Wednesday, January 7, 2009

What came first?

In the previous posting I mentioned two golden rules of financial management.

  1. Get rid of personal debt and
  2. The sooner you can start saving, the better.

The question now is if I have personal debt (not the same as debt used to finance some business activity like a bond on a rental property), do I re-pay the debt before I start investing into something else like shares, or do I allocate some money to the re-payment and some to investing, or do I invest everything?

In my opinion the answer 90% of the time should be to get rid of the debt before you start investing, BUT, we are experiencing unusual times at the moment and my current opinion falls into the 10%.

Why should one re-pay debt? Here are some reasons:

  • Let's say your bond rate is the same as the current Prime Interest Rate, 15%. So, the bank charges you 15 cents(15%) per year for every rand you borrowed from them to buy your house. Now at the end of the year, you owe them R1.15. If you give them back their R1 rand at the beginning of the year, you saved the 15 cents interest.
  • This 15 cent saving is guaranteed. You know that you will have 15 cents in your pocket at the end of the year if you give your bank back the R1 at the beginning.
  • The 15 cents is tax free. Because you have 15 cents in your pocket at the end of the year because you paid the bank the R1, does not allow the Receiver of Revenue to tax you on it.

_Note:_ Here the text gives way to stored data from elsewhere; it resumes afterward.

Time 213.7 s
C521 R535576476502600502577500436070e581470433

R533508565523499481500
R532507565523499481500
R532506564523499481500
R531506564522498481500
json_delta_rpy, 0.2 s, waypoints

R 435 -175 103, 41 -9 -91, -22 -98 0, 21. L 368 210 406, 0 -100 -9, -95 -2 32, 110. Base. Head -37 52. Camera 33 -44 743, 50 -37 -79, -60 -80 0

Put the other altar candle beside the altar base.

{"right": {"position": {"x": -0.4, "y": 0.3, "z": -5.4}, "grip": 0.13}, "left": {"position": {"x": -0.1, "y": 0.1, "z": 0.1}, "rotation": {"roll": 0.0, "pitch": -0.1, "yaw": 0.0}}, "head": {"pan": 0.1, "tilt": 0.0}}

Now if you decide to take that same R1 and not give it to the bank as re-payment of your bond, but decide to invest it in a share, the following will apply:

  • You have no idea what the amount of money is the share will give you at the end of the year. It might be 15 cents, 20 cents or even -30 cents. The point is that the return on the share is not guaranteed.
  • The other disadvantage is that the return on the share is taxable.

So, if you re-pay your bond it is the same as getting a guaranteed 15% tax free return on your money.

If you invest the R1 in a share, you don't know what you will get back, if anything, and whatever you get will be taxed.

So why do I say that we currently have to consider our options between re-paying debt and investing in shares? Here are the reasons:

  • You can buy the shares of big, well managed, profitable companies all over the world for on average 35% less than you bought them 12 months ago. Some of these companies will also pay you an annual dividend of up to 5% which is almost tax free.
  • Interest rates in South Africa are coming down so you might only have to pay 12 cent (12%) on every R1 outstanding on your bond soon.

To sum up, If you have to decide what to do with an extra R1 in your pocket, ask yourself this question:

- Can I get an after tax, guaranteed return of more than my bond rate by doing something else with the money?

If the answer is yes, then do it, if you don't know and have some appetite for risk, then go 50/50. If you have no debt, start investing.

I will look at some investment alternatives in the next posting.